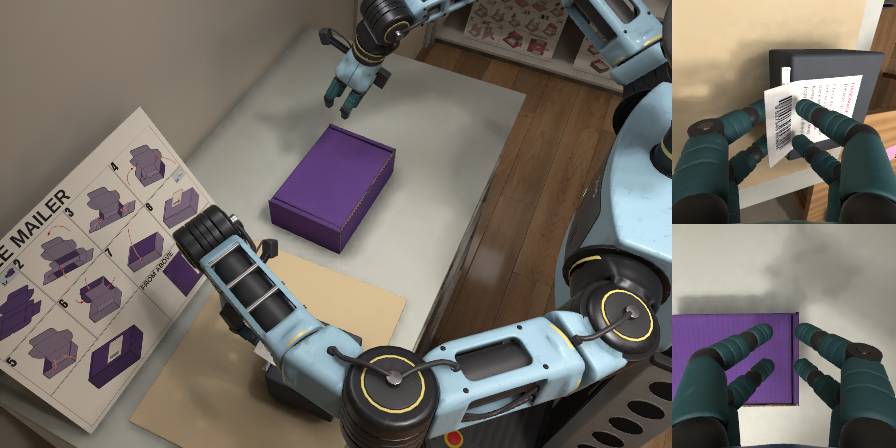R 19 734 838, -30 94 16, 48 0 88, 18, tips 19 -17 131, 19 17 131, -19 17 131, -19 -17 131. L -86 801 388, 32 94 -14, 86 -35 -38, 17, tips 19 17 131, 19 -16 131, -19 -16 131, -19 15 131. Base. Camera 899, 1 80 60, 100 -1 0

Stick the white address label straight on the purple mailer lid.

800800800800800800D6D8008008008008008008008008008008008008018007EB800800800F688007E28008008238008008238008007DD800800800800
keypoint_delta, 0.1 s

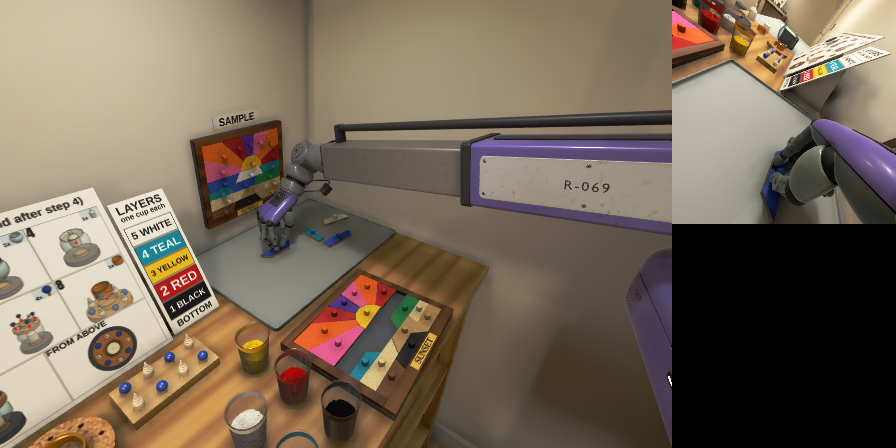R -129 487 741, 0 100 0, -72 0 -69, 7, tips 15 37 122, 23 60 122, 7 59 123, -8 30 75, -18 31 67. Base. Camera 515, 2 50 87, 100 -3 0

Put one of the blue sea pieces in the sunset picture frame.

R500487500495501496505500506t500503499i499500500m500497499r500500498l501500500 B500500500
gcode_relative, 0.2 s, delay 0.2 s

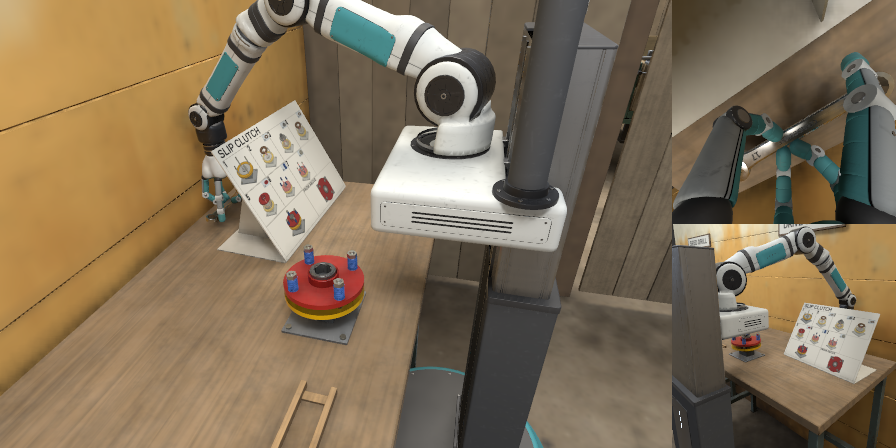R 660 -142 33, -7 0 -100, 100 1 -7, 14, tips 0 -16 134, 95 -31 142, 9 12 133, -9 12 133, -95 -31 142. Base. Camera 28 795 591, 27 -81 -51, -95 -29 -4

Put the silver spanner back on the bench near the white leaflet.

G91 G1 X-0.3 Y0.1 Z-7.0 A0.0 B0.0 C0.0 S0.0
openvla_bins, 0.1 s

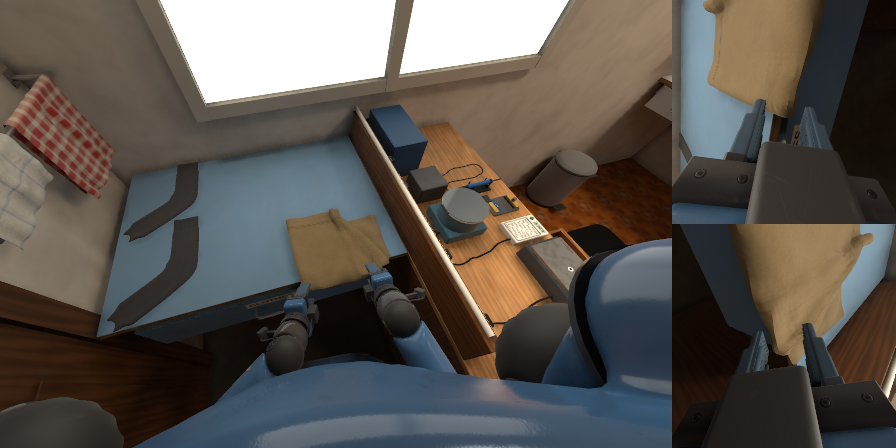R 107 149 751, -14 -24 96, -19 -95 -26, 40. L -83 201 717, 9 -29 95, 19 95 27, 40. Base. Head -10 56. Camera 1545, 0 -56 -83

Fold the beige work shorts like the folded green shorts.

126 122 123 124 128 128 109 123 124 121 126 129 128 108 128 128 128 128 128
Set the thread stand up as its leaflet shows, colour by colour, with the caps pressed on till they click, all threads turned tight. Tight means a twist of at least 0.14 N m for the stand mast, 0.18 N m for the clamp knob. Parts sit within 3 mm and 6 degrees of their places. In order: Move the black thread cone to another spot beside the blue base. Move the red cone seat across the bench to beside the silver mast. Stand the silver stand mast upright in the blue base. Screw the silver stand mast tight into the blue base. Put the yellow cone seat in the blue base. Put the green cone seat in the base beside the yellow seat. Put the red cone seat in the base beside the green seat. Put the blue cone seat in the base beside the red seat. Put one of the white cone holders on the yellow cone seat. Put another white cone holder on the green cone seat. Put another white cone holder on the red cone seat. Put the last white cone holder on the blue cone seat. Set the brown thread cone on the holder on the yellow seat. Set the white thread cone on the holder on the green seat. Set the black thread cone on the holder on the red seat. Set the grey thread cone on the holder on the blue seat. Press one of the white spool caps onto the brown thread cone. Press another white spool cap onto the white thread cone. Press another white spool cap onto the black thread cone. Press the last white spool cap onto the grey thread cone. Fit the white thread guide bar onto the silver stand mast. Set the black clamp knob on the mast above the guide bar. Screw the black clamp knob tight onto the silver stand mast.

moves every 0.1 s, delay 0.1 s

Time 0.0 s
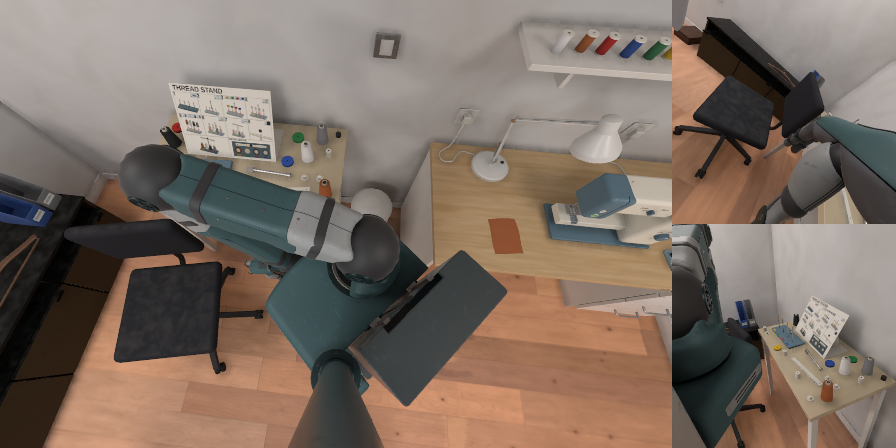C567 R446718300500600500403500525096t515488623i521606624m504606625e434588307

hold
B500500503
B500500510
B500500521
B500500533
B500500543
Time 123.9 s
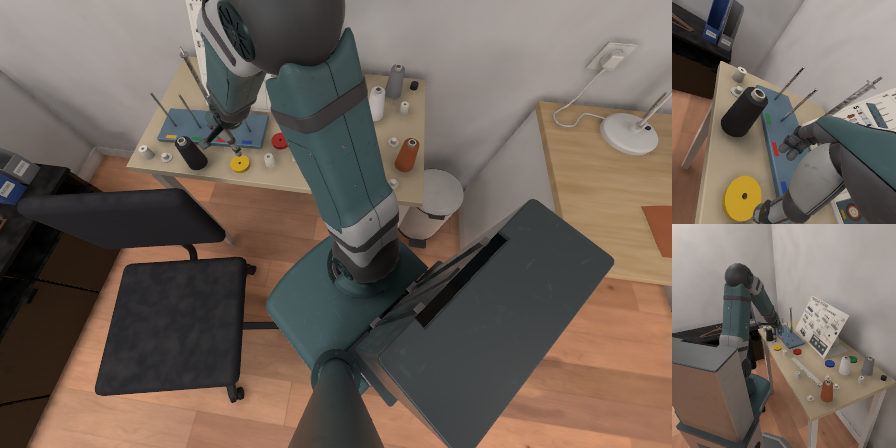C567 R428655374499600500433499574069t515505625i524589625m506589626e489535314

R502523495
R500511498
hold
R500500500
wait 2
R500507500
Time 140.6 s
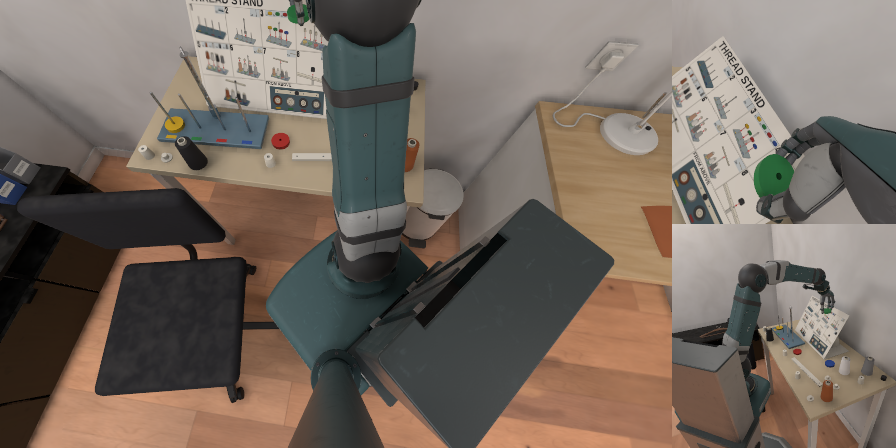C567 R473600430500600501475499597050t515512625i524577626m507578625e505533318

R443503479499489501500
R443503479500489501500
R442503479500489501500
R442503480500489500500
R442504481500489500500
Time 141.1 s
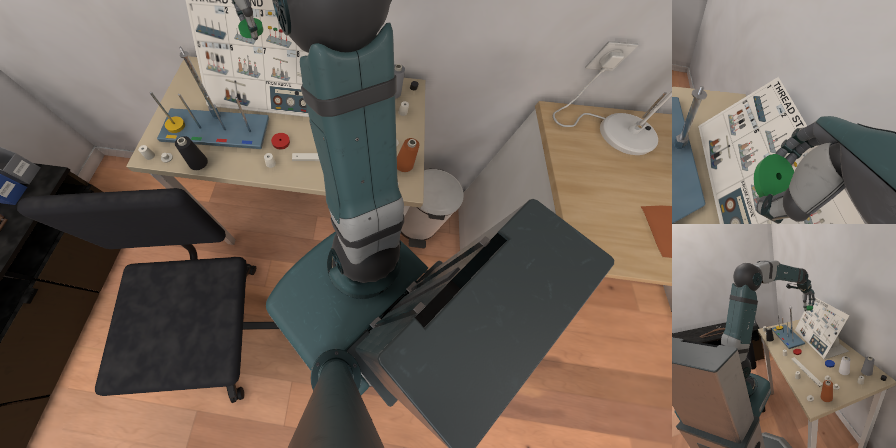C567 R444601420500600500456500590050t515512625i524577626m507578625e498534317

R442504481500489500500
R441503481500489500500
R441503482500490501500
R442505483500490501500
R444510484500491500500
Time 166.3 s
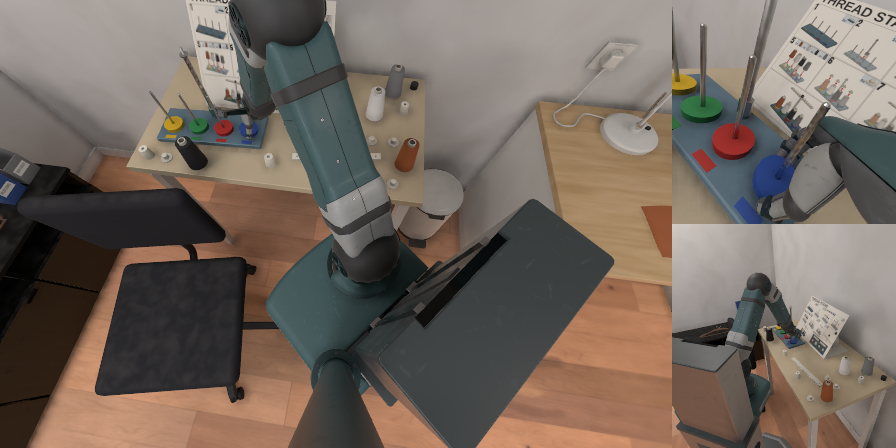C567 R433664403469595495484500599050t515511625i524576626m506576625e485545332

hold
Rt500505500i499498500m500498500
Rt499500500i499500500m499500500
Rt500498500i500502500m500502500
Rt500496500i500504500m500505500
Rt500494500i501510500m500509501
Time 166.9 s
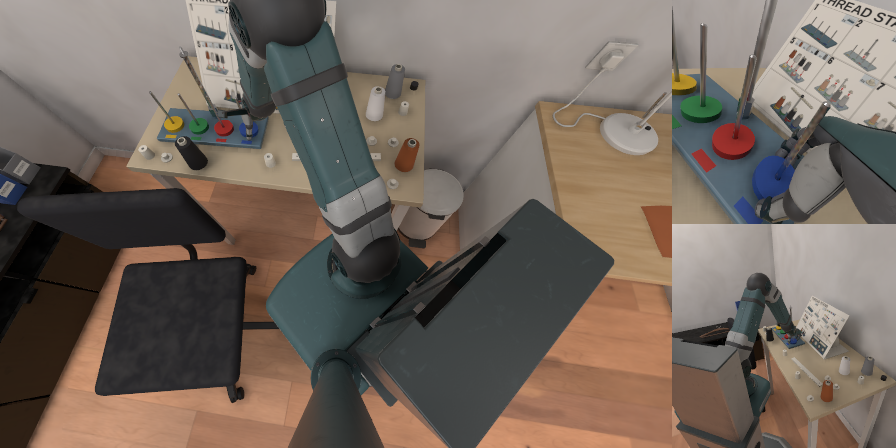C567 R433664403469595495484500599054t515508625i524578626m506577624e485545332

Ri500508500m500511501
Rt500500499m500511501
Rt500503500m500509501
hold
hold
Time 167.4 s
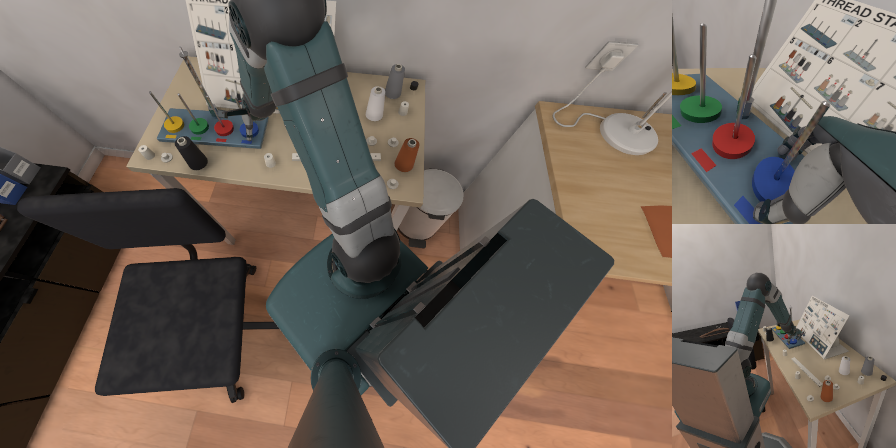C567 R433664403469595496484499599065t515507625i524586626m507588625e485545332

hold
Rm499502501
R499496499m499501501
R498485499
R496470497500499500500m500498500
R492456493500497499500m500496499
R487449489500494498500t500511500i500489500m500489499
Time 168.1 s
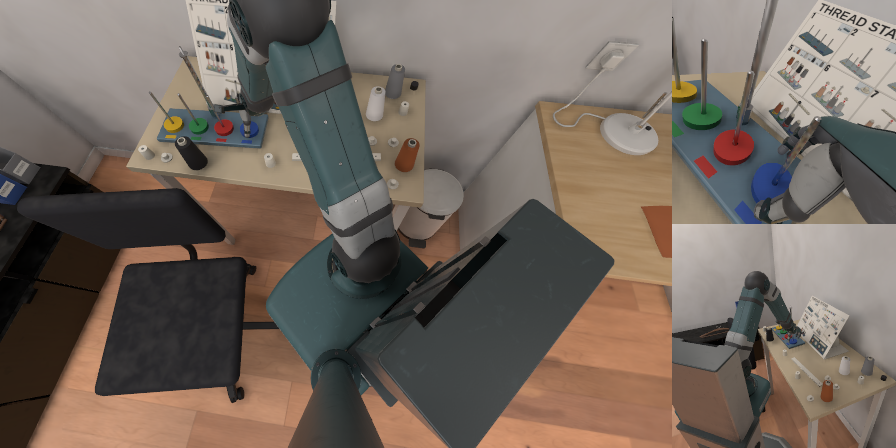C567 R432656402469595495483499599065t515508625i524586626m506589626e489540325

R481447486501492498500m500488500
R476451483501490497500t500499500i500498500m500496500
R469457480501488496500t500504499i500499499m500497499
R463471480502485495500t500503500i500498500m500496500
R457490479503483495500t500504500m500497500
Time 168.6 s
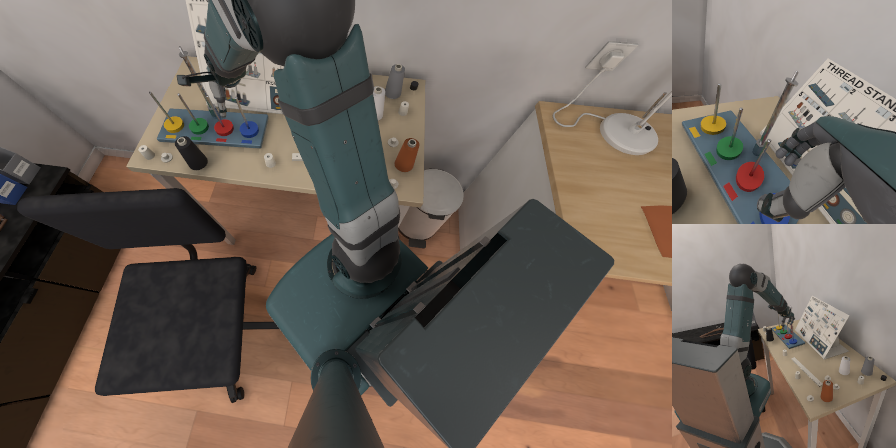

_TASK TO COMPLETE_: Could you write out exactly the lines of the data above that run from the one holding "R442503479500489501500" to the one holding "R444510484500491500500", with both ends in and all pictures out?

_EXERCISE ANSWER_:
R442503479500489501500
R442503480500489500500
R442504481500489500500
Time 141.1 s
C567 R444601420500600500456500590050t515512625i524577626m507578625e498534317

R442504481500489500500
R441503481500489500500
R441503482500490501500
R442505483500490501500
R444510484500491500500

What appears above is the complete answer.